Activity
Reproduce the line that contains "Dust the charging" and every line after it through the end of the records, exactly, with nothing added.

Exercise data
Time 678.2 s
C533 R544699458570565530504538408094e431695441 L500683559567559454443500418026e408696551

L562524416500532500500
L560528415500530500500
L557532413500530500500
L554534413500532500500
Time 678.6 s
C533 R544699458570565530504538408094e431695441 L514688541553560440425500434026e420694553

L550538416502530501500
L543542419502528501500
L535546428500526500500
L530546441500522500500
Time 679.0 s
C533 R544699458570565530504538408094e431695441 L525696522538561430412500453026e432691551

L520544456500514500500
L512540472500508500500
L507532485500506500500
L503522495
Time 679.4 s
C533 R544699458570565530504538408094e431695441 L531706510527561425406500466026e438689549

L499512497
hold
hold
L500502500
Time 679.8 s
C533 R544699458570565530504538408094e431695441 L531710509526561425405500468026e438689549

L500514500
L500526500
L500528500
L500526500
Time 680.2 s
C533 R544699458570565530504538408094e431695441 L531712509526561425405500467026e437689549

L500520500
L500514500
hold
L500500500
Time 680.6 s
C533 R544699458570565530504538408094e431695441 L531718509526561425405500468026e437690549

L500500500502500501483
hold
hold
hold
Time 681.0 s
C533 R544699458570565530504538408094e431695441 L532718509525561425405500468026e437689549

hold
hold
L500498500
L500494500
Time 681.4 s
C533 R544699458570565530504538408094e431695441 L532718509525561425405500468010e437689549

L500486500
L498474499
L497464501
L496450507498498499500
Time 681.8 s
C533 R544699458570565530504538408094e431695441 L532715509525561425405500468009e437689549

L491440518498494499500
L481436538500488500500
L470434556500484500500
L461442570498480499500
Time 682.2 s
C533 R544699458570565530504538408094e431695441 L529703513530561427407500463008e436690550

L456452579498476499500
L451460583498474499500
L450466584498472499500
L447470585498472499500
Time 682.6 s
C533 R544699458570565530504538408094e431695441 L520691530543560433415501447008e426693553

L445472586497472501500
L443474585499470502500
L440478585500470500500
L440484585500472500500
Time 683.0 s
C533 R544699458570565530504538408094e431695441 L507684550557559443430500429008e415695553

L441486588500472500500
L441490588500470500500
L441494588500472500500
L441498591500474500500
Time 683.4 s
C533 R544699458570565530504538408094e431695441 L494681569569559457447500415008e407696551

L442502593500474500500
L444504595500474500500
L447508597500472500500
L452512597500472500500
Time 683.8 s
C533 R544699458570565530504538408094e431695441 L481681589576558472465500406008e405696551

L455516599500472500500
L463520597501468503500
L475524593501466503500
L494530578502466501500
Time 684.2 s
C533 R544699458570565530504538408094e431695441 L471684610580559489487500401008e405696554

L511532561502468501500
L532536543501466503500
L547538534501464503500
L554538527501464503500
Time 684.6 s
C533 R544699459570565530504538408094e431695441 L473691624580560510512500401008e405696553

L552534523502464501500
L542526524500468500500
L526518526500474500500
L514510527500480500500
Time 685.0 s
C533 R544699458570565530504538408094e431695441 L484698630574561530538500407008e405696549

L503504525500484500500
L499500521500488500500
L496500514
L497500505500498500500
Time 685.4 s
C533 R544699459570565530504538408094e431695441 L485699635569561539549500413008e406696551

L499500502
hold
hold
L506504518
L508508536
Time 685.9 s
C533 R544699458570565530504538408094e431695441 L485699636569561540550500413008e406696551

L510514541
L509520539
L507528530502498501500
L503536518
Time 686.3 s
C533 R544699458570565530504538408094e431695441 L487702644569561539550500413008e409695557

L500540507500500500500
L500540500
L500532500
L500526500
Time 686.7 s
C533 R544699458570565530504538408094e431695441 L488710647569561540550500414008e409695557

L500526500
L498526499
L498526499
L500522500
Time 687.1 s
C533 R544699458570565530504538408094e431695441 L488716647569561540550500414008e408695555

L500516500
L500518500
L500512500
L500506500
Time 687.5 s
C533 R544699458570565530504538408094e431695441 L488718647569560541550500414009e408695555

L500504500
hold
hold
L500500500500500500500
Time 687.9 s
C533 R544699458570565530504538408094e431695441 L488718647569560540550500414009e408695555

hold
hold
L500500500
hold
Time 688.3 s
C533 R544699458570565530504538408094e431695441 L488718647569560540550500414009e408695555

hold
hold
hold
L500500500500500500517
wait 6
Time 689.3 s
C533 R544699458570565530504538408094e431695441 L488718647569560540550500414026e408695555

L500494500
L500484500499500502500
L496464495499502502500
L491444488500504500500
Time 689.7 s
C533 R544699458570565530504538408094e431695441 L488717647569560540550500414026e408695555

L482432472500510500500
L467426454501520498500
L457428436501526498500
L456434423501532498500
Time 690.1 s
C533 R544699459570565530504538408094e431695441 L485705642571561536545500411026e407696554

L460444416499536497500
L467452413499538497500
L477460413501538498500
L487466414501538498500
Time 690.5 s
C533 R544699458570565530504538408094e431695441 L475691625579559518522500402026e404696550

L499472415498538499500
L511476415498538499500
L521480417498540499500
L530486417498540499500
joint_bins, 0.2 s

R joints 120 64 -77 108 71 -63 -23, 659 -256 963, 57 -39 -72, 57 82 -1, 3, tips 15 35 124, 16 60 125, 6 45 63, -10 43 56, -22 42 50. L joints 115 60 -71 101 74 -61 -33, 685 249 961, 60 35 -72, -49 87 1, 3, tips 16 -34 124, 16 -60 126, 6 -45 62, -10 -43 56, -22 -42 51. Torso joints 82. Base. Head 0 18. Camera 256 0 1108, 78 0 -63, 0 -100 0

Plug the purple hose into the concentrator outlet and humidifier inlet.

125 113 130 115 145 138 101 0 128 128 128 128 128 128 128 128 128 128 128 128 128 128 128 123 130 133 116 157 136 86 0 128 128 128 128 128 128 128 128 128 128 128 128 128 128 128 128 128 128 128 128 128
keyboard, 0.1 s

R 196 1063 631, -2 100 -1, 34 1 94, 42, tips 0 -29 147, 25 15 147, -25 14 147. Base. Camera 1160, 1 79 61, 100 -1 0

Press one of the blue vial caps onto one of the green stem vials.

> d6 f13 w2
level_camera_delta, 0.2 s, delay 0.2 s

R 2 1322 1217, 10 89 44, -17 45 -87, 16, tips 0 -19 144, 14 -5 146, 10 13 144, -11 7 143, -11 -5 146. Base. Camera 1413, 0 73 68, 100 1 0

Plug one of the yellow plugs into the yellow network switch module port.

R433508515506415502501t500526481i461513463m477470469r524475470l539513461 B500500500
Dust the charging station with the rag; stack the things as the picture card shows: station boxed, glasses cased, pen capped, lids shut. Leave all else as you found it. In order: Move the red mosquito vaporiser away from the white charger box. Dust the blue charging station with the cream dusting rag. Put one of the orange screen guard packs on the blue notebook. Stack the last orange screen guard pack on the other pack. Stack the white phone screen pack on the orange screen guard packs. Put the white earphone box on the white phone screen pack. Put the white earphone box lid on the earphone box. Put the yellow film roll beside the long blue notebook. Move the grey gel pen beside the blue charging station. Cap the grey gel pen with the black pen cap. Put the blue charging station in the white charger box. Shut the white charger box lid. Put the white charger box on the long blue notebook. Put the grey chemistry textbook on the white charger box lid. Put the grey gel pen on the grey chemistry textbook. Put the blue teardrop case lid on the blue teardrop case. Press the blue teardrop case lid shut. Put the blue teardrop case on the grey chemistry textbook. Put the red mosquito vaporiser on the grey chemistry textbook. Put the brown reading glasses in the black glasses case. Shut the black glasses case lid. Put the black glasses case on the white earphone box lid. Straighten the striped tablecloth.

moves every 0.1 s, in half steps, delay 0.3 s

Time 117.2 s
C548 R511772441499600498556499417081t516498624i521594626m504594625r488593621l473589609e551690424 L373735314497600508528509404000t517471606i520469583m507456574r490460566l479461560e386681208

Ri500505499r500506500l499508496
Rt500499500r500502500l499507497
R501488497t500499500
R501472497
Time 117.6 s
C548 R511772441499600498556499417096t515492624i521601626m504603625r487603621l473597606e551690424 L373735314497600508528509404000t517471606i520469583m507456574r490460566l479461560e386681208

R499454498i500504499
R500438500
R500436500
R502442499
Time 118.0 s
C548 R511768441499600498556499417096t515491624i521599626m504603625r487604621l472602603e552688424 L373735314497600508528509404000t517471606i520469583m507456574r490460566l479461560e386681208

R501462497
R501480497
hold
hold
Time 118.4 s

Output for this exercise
Dust the charging station with the rag; stack the things as the picture card shows: station boxed, glasses cased, pen capped, lids shut. Leave all else as you found it. In order: Move the red mosquito vaporiser away from the white charger box. Dust the blue charging station with the cream dusting rag. Put one of the orange screen guard packs on the blue notebook. Stack the last orange screen guard pack on the other pack. Stack the white phone screen pack on the orange screen guard packs. Put the white earphone box on the white phone screen pack. Put the white earphone box lid on the earphone box. Put the yellow film roll beside the long blue notebook. Move the grey gel pen beside the blue charging station. Cap the grey gel pen with the black pen cap. Put the blue charging station in the white charger box. Shut the white charger box lid. Put the white charger box on the long blue notebook. Put the grey chemistry textbook on the white charger box lid. Put the grey gel pen on the grey chemistry textbook. Put the blue teardrop case lid on the blue teardrop case. Press the blue teardrop case lid shut. Put the blue teardrop case on the grey chemistry textbook. Put the red mosquito vaporiser on the grey chemistry textbook. Put the brown reading glasses in the black glasses case. Shut the black glasses case lid. Put the black glasses case on the white earphone box lid. Straighten the striped tablecloth.

moves every 0.1 s, in half steps, delay 0.3 s

Time 117.2 s
C548 R511772441499600498556499417081t516498624i521594626m504594625r488593621l473589609e551690424 L373735314497600508528509404000t517471606i520469583m507456574r490460566l479461560e386681208

Ri500505499r500506500l499508496
Rt500499500r500502500l499507497
R501488497t500499500
R501472497
Time 117.6 s
C548 R511772441499600498556499417096t515492624i521601626m504603625r487603621l473597606e551690424 L373735314497600508528509404000t517471606i520469583m507456574r490460566l479461560e386681208

R499454498i500504499
R500438500
R500436500
R502442499
Time 118.0 s
C548 R511768441499600498556499417096t515491624i521599626m504603625r487604621l472602603e552688424 L373735314497600508528509404000t517471606i520469583m507456574r490460566l479461560e386681208

R501462497
R501480497
hold
hold
Time 118.4 s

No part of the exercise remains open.